It is repeatedly shown in literature that the percentage yield of chitosan in shells waste of different marine species differs extensively, depending on the type of species and the process conditions (Abdou et al., 2008; Chandumpai et al., 2004; Synowiecki and Al-Khateeb, 2003). The raw material with higher amount of crude chitin yield higher chitosan. According to No et al. (2003) difference in the properties of the prepared chitosan depends on the type of marine species and the ways of production.

Moisture content. In all extracted samples the observed moisture was less than 10% as stated by KFDA in 1995. No significant variation in moisture content of chitosan isolated from shrimp head shell (5.5%) and crab leg shell (5.6%), was observed, while some fluctuation in crab claw (6.1%) and crab carapace (3.9%), shown in Fig. 2b was observed that could be attributed to the hygroscopic nature of chitosan (Ocloo et al., 2011).

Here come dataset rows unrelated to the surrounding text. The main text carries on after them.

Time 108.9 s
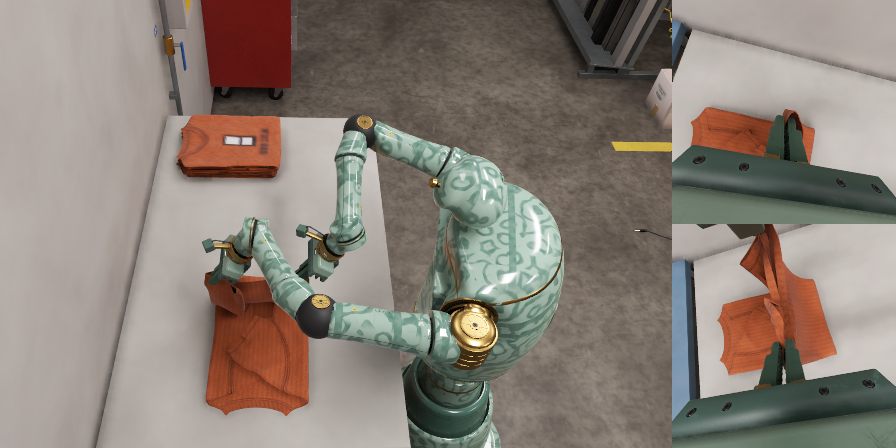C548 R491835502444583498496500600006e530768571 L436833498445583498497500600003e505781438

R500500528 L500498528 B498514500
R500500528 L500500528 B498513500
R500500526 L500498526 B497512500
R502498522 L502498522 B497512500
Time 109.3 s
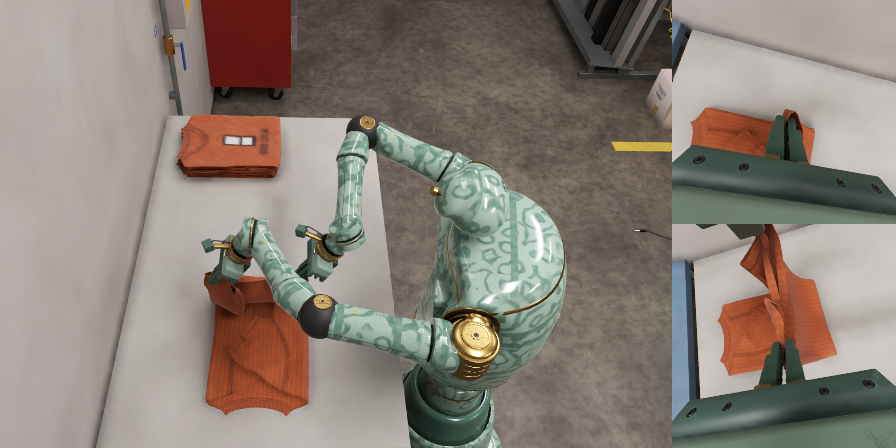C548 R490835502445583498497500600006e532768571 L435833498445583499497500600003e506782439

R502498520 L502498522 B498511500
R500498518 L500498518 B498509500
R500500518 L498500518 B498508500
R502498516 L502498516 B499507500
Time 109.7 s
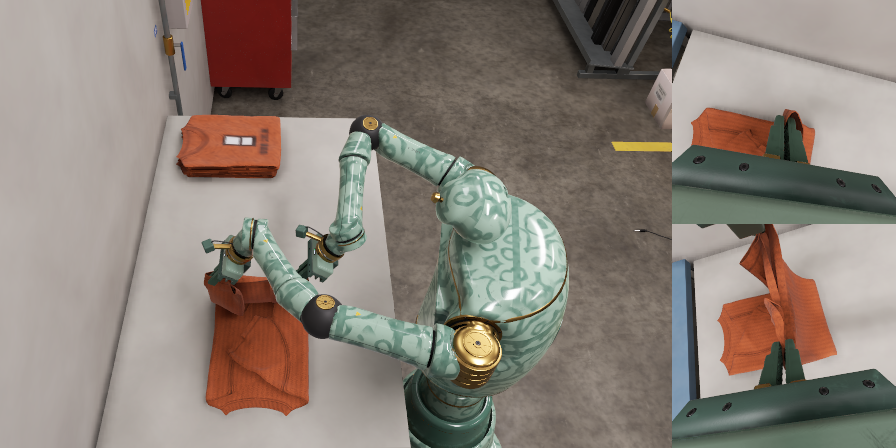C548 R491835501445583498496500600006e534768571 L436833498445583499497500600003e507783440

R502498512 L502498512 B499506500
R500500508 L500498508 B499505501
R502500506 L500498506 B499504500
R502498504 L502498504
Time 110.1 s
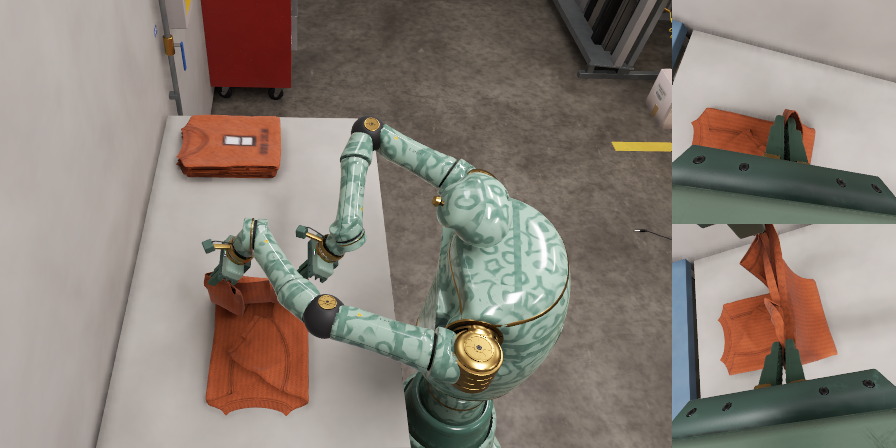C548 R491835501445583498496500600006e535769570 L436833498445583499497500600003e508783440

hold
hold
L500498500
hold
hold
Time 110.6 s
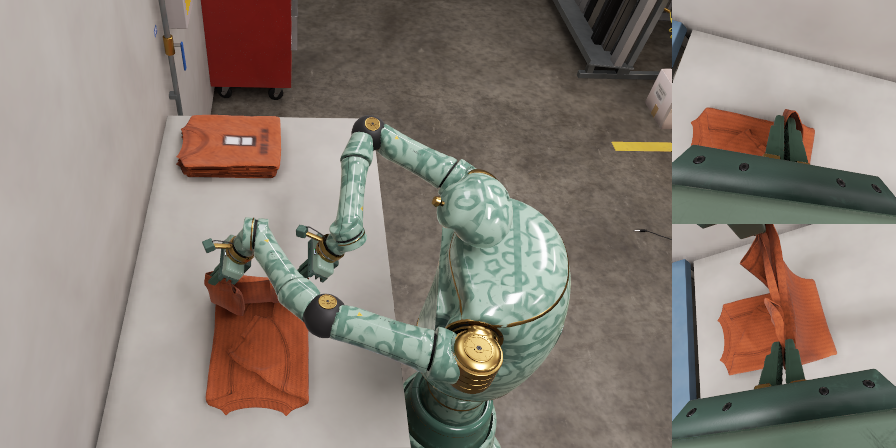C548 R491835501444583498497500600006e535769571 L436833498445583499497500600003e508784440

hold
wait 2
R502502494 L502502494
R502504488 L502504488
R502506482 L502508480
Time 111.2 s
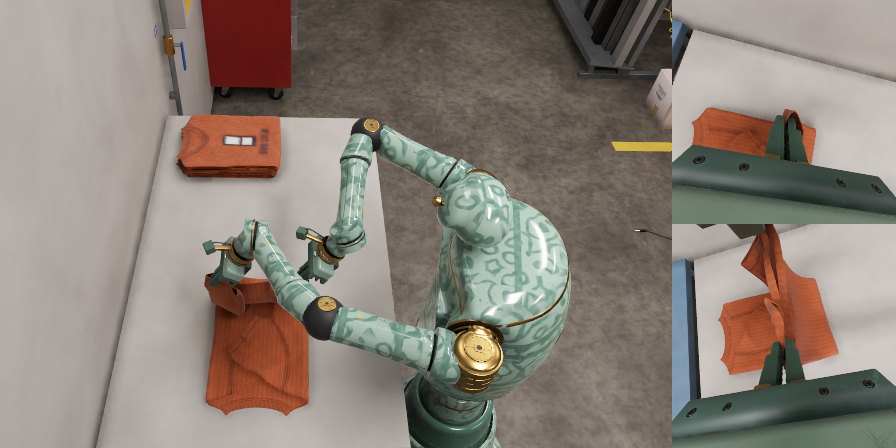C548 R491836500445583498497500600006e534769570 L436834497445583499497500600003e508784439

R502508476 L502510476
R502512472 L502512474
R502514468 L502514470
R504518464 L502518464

Ash content. The ash content of four chitosan samples was in the range of 1.05 to 2.6%. Tajik et al. (2008) have reported that the commercial best grade chitosan contains about 1.18% ash. Literature is available showing higher values e.g., 4.05% in local brine shrimp in Bangladesh. Fig. 2c clearly shows that crab leg shell had lowest ash content following by shrimp head shell.

Nitrogen content. Nitrogen contents of four different chitosan samples were shown in Table 1. In 1995, No and Meyers reported a similar range 7.06% to 7.97% nitrogen in chitosan samples. Other elemental analysis of chitosan sample showed carbon range 39.59%, 41.78%, 45.73%, 50.10%, hydrogen range 4.48%, 5.10%, 5.13%, 6.75% and accordingly the C/N ratio 5.53, 5.78, 6.39, 6.48 with a small difference among four extracted samples (Fig. 2d).

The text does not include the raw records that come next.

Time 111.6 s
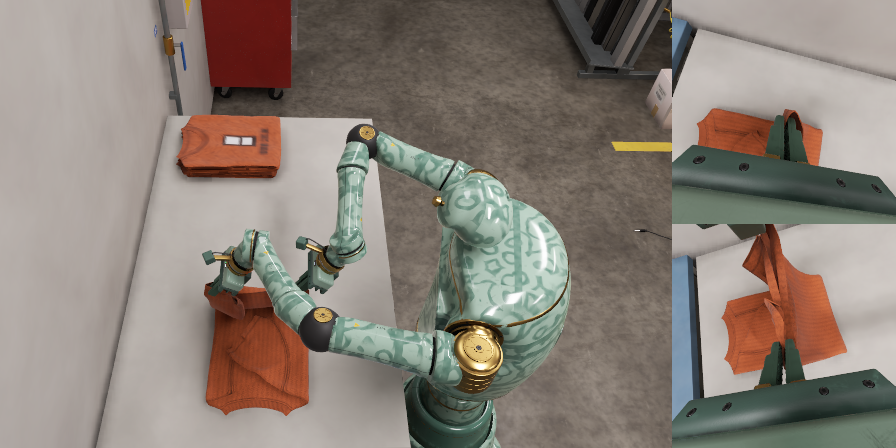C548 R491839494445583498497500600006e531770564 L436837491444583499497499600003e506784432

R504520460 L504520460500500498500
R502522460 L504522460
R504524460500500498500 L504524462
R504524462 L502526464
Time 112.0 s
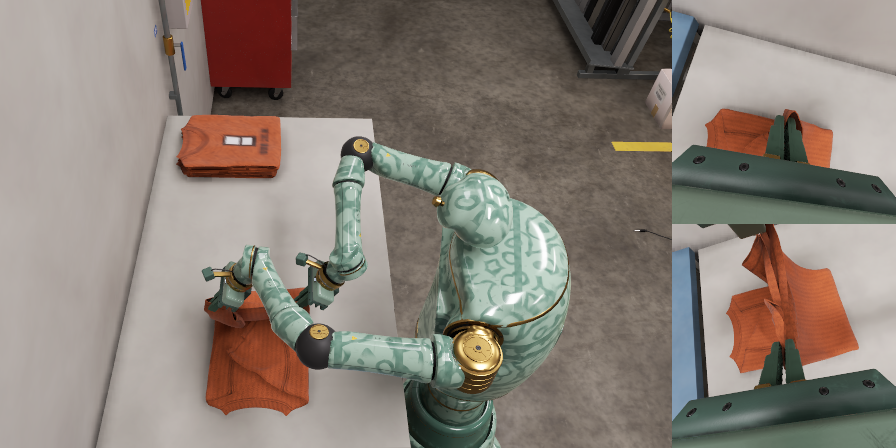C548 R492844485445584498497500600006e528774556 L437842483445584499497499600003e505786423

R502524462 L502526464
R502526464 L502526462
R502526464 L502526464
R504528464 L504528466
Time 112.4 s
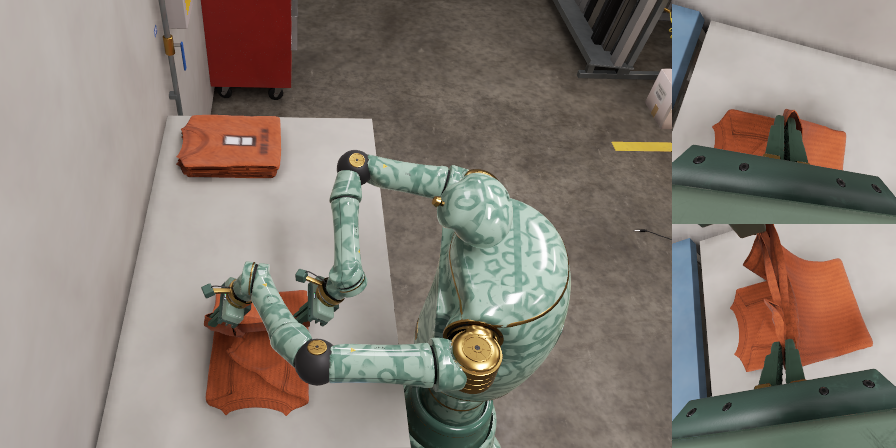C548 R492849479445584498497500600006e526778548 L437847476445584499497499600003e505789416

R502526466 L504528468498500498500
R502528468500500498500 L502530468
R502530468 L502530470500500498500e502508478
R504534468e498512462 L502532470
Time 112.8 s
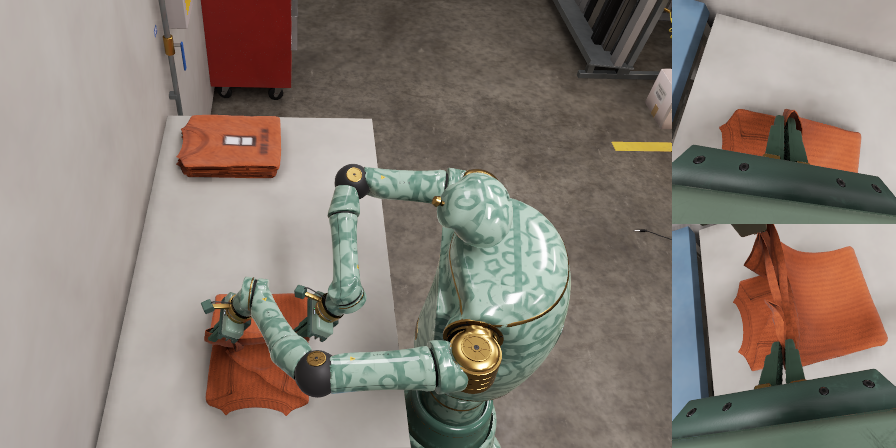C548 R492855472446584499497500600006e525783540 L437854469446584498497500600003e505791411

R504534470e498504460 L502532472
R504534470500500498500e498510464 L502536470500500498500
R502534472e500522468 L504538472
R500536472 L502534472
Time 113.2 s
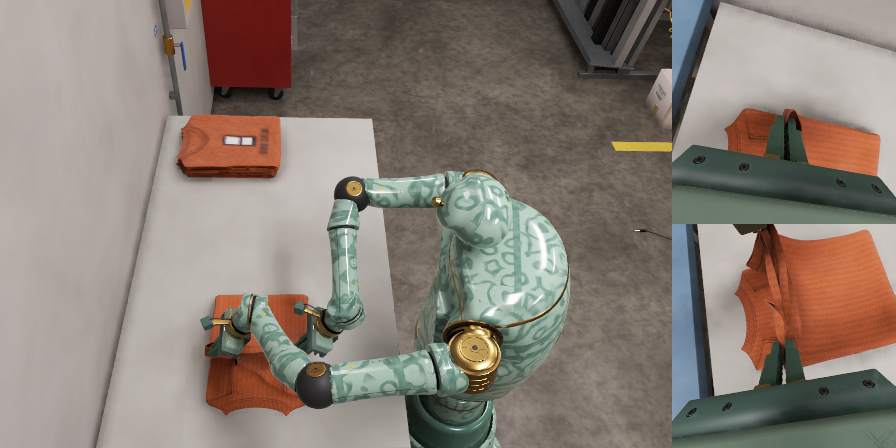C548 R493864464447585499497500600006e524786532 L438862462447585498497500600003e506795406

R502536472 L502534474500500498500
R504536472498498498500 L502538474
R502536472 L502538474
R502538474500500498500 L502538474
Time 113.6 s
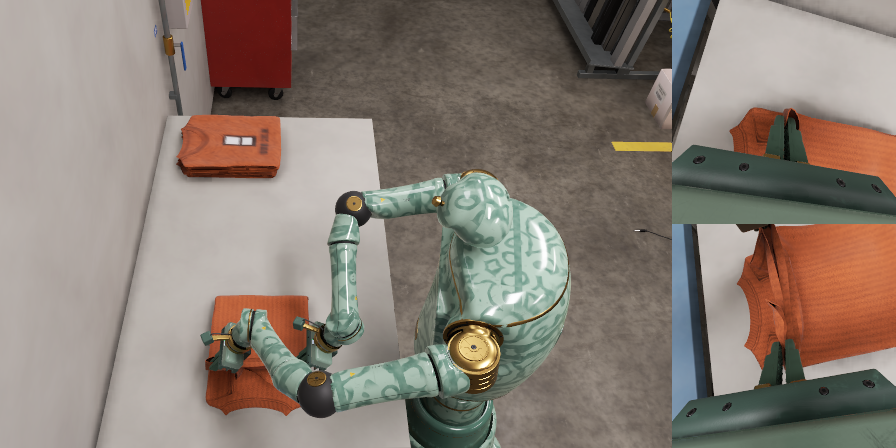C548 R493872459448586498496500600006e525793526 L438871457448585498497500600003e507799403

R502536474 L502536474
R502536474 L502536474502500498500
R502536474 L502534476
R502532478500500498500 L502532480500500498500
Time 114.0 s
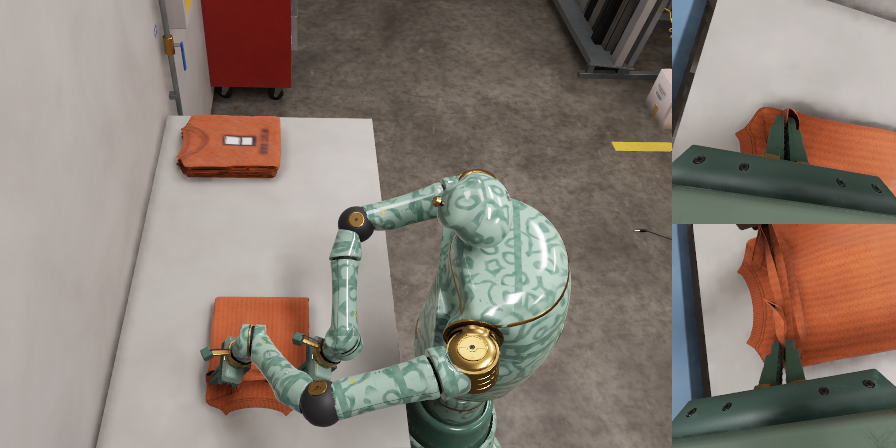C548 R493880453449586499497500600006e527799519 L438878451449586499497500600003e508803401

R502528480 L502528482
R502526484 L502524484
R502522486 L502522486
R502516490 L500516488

Degree of deacetylation. Being an important property of the chitosan samples, the degree of deacetylation value affects other parameters such as biodegradability, chemical reactivity and solubility of chitosan. In the present study, chitosan isolated crab leg shells and shrimp head shell had good degree of deacetylation as 77% and 61.6%, respectively. The results by claw shell and carapace chitosan were not within the reported values in literature. Degree of deacetylation depends on raw material, the extraction method, sample preparation and experimental conditions (Khan et al., 2002). A range of 30-90 percent degree of deacetylation was reported by Martino et al. (2005).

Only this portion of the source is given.